Paradigm and Bristol Myers Squibb Team Up to Forge a Trailblazing Path in Clinical Trial Models
Saturday, October 07, 2023
Paradigm has just announced a strategic partnership with Bristol Myers Squibb that aims to revolutionize the landscape of clinical trials. Their collaborative effort seeks to create a comprehensive end-to-end clinical trial operational framework that spans everything from trial design and patient recruitment to data collection. Initially, this partnership will focus on oncology but is set to expand to cover various therapeutic domains.

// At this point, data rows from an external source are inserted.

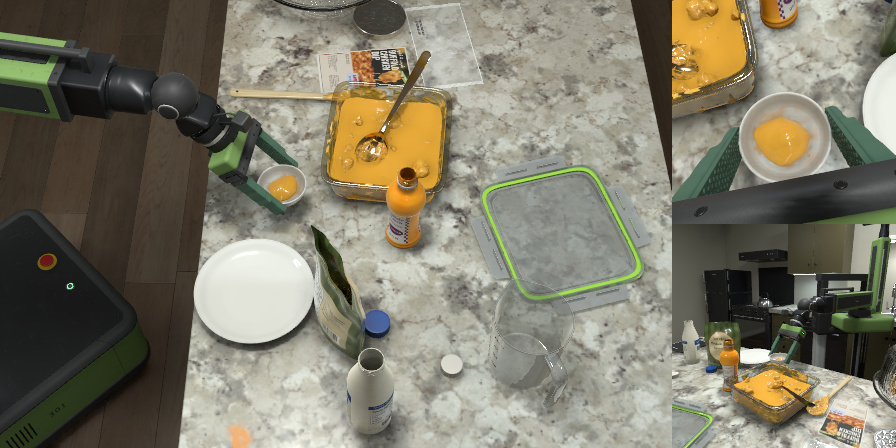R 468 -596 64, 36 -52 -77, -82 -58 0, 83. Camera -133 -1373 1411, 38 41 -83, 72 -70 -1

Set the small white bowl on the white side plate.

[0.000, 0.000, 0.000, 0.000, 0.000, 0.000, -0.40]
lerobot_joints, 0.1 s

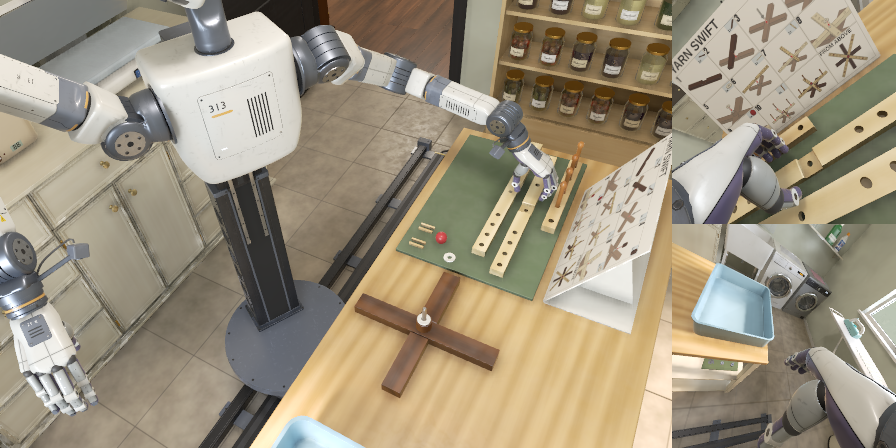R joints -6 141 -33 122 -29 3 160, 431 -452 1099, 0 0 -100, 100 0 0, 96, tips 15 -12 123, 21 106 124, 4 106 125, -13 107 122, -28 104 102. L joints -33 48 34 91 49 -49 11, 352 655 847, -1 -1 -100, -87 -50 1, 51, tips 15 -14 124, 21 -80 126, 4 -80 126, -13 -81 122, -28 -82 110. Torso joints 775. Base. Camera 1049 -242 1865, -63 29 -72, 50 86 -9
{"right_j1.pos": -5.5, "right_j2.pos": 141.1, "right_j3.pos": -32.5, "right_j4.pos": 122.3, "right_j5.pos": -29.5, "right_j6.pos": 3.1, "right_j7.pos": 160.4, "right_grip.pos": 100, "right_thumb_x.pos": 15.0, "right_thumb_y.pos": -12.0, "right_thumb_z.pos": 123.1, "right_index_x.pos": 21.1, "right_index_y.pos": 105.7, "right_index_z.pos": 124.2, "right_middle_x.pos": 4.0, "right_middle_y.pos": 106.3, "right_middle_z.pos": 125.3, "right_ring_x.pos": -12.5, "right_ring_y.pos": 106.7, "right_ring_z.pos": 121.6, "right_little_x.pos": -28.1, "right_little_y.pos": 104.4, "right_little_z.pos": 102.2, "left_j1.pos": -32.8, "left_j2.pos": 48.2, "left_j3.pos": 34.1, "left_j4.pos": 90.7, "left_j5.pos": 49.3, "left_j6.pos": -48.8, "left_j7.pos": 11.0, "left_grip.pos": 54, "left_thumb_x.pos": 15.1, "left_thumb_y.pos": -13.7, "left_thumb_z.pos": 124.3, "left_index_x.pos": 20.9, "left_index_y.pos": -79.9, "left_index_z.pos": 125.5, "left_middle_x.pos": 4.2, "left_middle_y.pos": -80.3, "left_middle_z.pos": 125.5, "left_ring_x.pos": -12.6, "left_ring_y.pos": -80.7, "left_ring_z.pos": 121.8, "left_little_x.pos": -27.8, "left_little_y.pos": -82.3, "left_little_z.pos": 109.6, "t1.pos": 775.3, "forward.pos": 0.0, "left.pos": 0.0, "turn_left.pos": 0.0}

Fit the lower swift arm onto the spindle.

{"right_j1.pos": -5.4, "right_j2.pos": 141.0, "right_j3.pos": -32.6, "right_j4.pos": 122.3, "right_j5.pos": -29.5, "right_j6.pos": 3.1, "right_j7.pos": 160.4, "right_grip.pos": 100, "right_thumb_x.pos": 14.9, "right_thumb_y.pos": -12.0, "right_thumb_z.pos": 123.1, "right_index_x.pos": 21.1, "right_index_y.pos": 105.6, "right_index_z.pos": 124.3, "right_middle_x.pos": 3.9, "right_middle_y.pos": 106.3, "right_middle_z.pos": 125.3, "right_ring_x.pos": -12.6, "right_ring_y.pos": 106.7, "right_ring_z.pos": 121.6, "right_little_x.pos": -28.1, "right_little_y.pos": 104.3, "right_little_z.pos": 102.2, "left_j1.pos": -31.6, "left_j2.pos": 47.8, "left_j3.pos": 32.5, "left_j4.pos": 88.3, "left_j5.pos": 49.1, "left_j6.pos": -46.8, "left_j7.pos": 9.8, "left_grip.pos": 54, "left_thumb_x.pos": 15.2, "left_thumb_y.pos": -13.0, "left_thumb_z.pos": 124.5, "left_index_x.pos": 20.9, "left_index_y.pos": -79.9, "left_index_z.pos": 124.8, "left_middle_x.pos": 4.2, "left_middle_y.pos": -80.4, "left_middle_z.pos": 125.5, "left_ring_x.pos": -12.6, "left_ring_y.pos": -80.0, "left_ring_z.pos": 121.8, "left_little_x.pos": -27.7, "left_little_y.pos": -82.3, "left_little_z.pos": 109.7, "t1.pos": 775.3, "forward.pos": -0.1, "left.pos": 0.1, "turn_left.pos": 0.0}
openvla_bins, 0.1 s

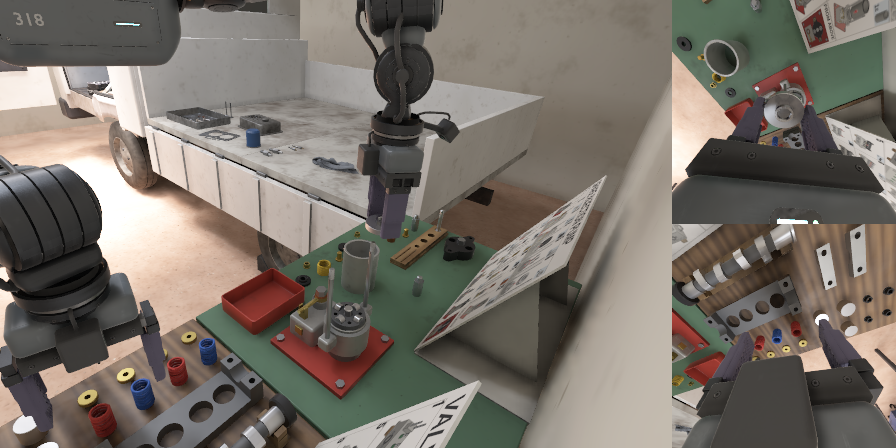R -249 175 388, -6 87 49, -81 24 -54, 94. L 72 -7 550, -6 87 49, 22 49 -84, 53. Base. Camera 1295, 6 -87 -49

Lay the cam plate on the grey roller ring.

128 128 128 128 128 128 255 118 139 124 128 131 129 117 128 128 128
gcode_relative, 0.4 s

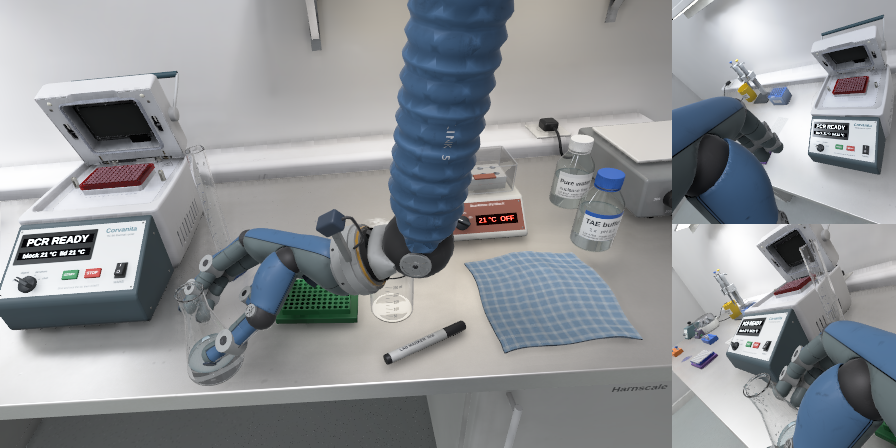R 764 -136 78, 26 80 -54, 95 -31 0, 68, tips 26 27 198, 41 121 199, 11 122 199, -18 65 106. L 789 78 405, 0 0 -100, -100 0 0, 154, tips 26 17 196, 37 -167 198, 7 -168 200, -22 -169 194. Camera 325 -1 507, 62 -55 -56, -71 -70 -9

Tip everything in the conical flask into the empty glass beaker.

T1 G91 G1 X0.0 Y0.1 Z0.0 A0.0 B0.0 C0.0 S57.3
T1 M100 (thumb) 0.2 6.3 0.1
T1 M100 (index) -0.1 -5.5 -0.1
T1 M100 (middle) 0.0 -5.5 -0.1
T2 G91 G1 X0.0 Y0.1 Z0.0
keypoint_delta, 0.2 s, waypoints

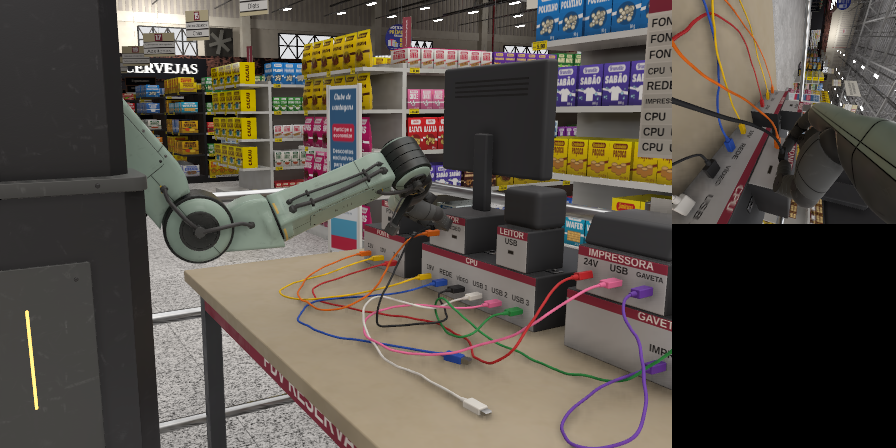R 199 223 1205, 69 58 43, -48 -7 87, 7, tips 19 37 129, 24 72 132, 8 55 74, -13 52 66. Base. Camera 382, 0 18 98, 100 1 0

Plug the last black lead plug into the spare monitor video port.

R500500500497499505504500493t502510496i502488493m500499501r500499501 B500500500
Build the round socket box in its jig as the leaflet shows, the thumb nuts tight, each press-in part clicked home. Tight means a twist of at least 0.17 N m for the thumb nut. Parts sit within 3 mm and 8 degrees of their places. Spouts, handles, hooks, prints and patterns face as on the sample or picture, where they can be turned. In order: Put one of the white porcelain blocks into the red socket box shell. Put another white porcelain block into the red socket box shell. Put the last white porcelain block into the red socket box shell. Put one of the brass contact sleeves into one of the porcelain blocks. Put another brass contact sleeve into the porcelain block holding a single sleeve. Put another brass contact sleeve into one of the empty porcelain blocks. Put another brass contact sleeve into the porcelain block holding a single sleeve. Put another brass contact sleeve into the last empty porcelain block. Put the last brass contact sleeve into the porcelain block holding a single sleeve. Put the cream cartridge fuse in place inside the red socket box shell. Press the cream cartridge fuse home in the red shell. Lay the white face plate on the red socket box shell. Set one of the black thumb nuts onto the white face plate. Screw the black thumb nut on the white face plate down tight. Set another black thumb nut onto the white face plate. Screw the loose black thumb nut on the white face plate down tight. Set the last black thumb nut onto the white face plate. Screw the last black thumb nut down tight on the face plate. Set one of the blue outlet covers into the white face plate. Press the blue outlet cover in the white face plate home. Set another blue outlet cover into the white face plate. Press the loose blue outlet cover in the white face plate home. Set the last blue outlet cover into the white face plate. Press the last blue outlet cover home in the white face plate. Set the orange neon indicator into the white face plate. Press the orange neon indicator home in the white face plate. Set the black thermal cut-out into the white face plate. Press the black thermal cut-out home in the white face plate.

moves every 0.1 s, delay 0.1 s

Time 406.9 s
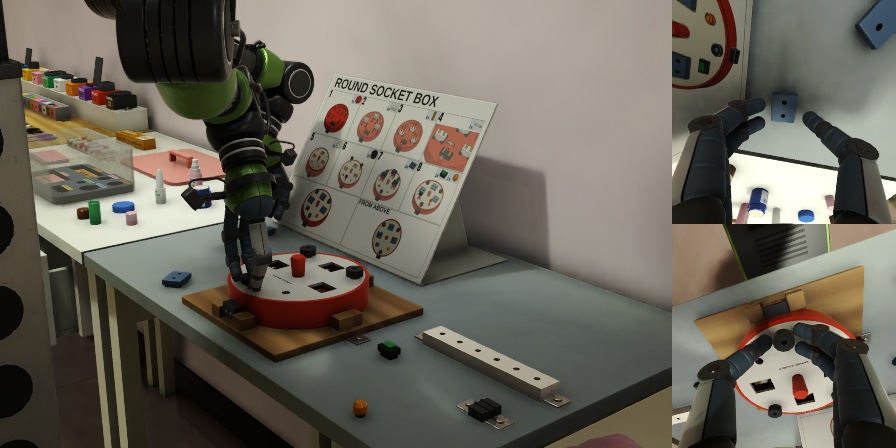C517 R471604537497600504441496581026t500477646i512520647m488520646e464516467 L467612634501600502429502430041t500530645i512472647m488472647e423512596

In this collaboration, Paradigm will utilize its extensive Paradigm Network, comprising a diverse range of health systems, where Paradigm's software is already streamlining clinical trial recruitment and operational processes. Bristol Myers Squibb intends to tap into this network to enroll patients seamlessly from various healthcare providers within the Paradigm Network.
Traditional administrative challenges associated with running clinical trials have often led to limited accessibility and uneven patient enrollment. Presently, less than five percent of cancer patients participate in clinical trials during their treatment journeys. This sluggish process delays the introduction of new treatments to the market and denies millions of individuals the opportunity to benefit from clinical trials.
In response to this challenge, Paradigm has committed to establish an entirely fresh clinical trial operational ecosystem. In collaboration with Bristol Myers Squibb, the organizations will tailor trial protocols to align with the practical constraints of community healthcare provider organizations. Notably, Paradigm initially introduced its clinical trial software platform to community healthcare providers, who play a pivotal role in caring for cancer patients and individuals with other serious conditions. These providers serve patient populations that closely mirror the overall demographics of the United States. this effort has empowered patients with clinical trial options as part of their care while reducing the workload of healthcare staff involved in the trials.